Introduction: Venous access is a crucial element in chemotherapy delivery. It remains unclear whether cancer patients prefer a port to a peripherally inserted central catheter (PICC). Our study aimed to assess cancer patients’ satisfaction with their venous access device and to compare the quality of life (QoL) of subjects with a PICC to those with a port. Methods: In this prospective cohort study, EORTC QLQ-C30, and a locally developed quality of life survey (QLAVD), designed to assess satisfaction with venous access devices, were administered to breast or colorectal cancer patients over a one-year period following the device insertion. Mixed effects models were used to assess changes on mean scores at different time points. Results: A total of 101 patients were recruited over a three-year period, (PICC group, n = 50; port group, n = 51). Survey response rates for months one and three were 72% and 48%, respectively. Overall, no significant differences were noted between the two groups in relation to EORTC QOL. At three months, the mean pain scores were 3.5 ± 2.3 for the port and 1.3 ± 0.75 for PICC (<0.001). The mean score for a negative effect of the venous access device on psychosocial well-being was 6.0 ± 4.1 for PICC and 3.0 ± 2.7 for the port (p = 0.005). Complications related to PICCs occurred in 38% patients versus 41% with a port (p > 0.24).
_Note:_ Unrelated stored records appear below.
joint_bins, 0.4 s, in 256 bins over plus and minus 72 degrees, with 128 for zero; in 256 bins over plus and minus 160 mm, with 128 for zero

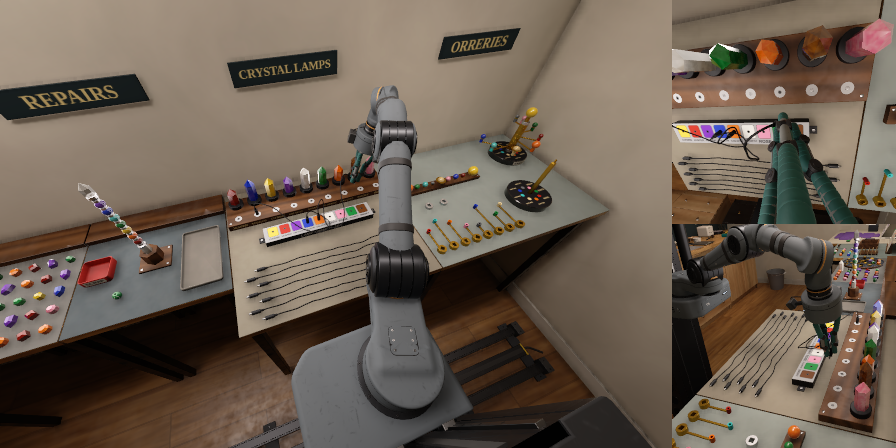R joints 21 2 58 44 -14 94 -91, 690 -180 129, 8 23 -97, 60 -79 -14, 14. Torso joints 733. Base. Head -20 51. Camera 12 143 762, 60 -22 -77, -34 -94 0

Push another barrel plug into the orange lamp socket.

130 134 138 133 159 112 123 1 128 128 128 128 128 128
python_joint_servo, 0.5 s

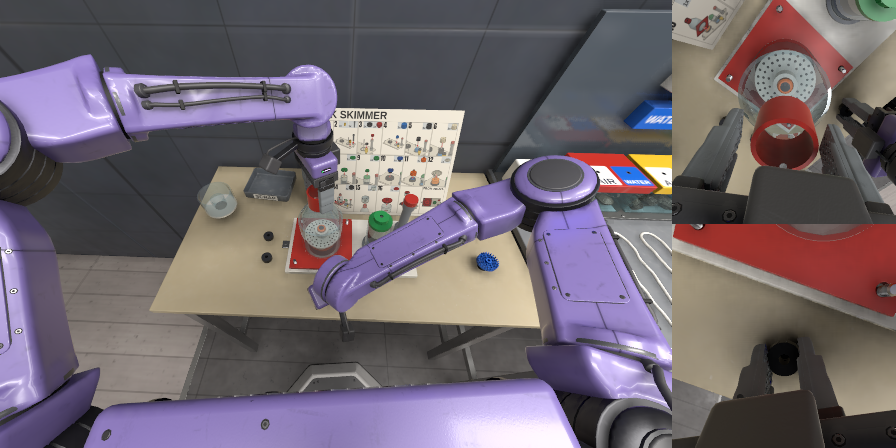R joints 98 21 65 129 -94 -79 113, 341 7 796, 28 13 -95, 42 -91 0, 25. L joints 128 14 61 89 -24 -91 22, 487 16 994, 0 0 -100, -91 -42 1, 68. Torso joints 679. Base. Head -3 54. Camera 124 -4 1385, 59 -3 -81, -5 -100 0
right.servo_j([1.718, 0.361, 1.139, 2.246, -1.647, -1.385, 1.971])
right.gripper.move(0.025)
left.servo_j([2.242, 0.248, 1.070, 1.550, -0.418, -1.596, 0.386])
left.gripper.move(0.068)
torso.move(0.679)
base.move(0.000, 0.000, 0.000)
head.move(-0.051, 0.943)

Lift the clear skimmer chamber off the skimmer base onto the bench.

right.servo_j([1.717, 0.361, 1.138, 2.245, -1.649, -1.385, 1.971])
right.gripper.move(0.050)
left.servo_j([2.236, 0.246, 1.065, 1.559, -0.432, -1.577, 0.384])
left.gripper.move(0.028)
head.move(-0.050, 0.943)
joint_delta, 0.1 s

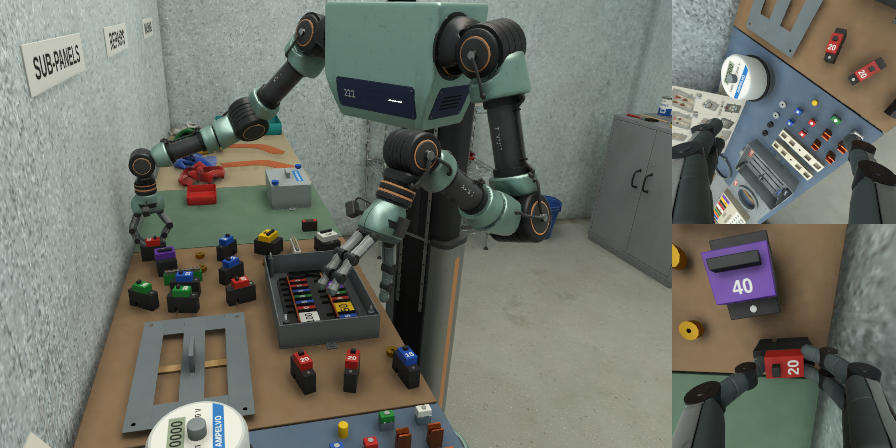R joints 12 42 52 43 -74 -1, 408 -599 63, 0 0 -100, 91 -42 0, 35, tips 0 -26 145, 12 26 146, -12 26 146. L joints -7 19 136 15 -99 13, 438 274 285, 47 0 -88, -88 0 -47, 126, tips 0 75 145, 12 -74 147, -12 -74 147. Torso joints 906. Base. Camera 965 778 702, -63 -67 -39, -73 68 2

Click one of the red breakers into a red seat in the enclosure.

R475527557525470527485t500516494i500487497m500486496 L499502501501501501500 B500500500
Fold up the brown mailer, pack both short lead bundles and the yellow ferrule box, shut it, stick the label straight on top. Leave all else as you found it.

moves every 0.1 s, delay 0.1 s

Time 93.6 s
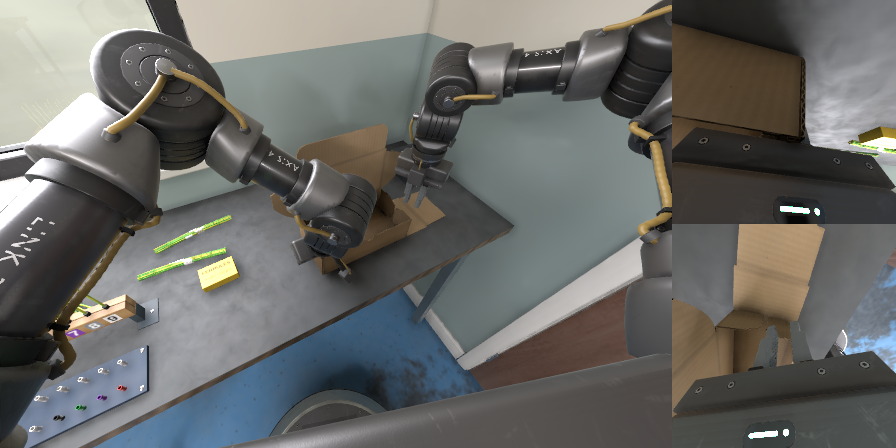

Conclusions: Although subjects with a port experienced more pain during the device insertion or access for chemotherapy, it had a smaller negative impact on psychosocial scores than the PICC. No significant differences in complications rates were observed between the two devices.


Author(s):  
Miguel García-Boyano ◽  
José Manuel Caballero-Caballero ◽  
Marta García Fernández de Villalta ◽  
Mar Gutiérrez Alvariño ◽  
María Jesús Blanco Bañares ◽  
...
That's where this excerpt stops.